Maybe I was just farting in the wind at that point.  Maybe it was just the expectation of what was to come.  But we needn't have worried, because come it definitely did.  Like a goddamn thunderstorm.  Like the money shot at the end, and in the next ten minutes we'd all lost our minds.  Not quite departed from reality, but certainly free and forgetful of its stresses.  Everything that mattered was immediate and in the present, not the week past, nor the week approaching.  We were just prancing that acid-molly hippy dance, the twenty of us in the living room, frolicking through the tinsel and massaging the balloons, kicking them up off the ground.  It was a mind-racing riot in the blue light, and TV screen kept melting and swirling in some vortex abyss of rainbowed colors.  It was wild and overwhelming, but we all kept each other grounded and laughing uncontrollably, especially us acid kids.  And thank god for that, because that's something not too difficult to loose yourself in when you're all alone.  It's easy to the untrained mind when the feeling's still foreign.

I was getting the grip of it though, and the lights from the glow sticks streaked through my dilated eyes as we danced.  Others began to trickle in as the hour crept closer to midnight, friends who had gotten the memo.  They joined our wild rumpus and meshed seamlessly, so that the group was just one dancing entity that kept growing bigger and bigger as the night progressed.  Spliffs and blunts and beers, and Carnivale-esque masks and face paint came out of nowhere, and we reveled in everything, high and excited and in love the lives we were living and every friend around us.  Time didn't stop or slow down so much as to just didn't matter anymore, and that night went on forever until it was over, and we were all laying in a dazed, face-painted heap on the living room floor, smoking spliffs and rubbing each other.  Monster was in awe, with her shirt off, dragging her fingers back and forth from bra to waistline.  Dillon was still up dancing because, well, as he put it, "I can't stop, not now.  Just a few more songs."
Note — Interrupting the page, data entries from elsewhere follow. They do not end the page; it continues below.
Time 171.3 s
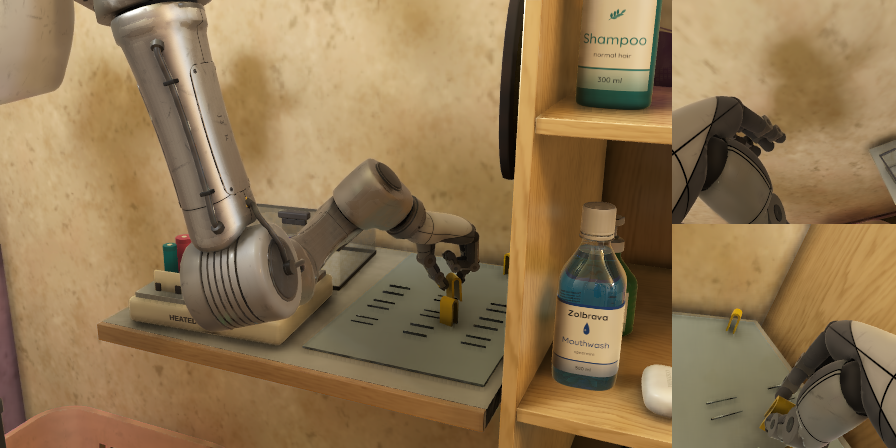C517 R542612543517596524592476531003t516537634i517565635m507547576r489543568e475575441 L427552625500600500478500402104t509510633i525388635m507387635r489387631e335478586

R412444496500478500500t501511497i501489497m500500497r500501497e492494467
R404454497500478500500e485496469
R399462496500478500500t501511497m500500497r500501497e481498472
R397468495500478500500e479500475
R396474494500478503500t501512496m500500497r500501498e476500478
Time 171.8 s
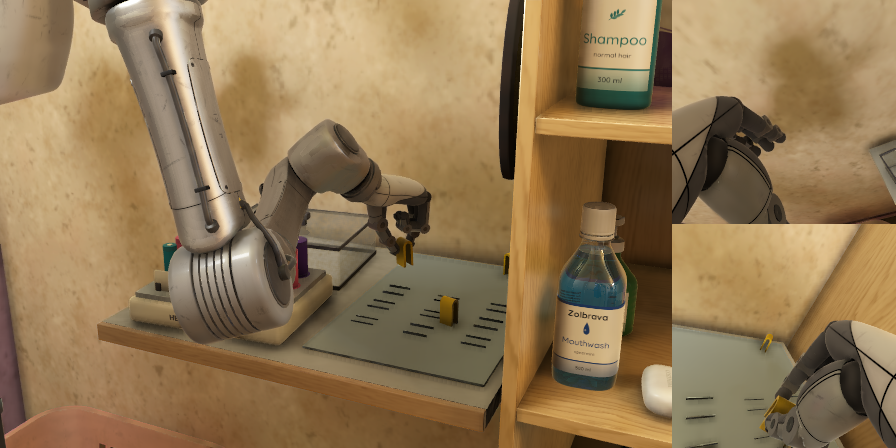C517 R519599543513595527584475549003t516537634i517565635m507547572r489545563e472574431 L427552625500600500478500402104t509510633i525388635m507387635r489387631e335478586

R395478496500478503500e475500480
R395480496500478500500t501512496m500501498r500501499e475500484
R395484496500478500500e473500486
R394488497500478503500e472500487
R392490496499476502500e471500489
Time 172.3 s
They were all slow songs at that point, but he just kept rage dancing with that one-two step and his arms moving and his eyes bugging out of his head.  He might've gone a little overboard.  Not seriously, but in that silly way where he was sucking down water and beer like breast-milk mid-dance.  And me?  Why, I think I hit it right on the head, and I just laid there on my back with my eyes closed behind my sunglasses, smiling as BB ran her hand through my hair on repeat, as she did with Grant's.  Sleep had lost it's way though, and wasn't even close yet.